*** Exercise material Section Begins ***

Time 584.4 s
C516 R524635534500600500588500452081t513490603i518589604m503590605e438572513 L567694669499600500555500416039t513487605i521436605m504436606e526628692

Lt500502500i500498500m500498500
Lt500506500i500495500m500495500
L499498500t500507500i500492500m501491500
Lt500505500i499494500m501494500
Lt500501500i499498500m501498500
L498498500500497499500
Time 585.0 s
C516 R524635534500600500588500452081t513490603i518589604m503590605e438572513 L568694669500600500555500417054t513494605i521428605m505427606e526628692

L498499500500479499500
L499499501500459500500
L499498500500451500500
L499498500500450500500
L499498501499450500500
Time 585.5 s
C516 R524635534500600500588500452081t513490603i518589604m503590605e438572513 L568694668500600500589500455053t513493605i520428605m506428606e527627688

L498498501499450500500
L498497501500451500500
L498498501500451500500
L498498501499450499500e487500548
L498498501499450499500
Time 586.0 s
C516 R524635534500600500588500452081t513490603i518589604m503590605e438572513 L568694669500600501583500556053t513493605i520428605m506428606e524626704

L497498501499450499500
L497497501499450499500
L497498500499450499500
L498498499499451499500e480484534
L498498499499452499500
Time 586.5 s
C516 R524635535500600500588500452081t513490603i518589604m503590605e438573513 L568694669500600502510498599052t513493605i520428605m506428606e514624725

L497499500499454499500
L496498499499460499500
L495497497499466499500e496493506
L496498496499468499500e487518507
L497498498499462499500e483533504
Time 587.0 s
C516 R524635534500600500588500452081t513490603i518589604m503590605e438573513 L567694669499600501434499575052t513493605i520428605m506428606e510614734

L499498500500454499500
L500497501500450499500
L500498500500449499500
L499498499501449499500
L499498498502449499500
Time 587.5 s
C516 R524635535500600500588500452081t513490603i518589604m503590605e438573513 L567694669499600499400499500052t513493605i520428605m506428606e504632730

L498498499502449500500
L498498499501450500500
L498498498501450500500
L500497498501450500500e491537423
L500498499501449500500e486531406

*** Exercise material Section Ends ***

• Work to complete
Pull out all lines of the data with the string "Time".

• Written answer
Time 584.4 s
Time 585.0 s
Time 585.5 s
Time 586.0 s
Time 586.5 s
Time 587.0 s
Time 587.5 s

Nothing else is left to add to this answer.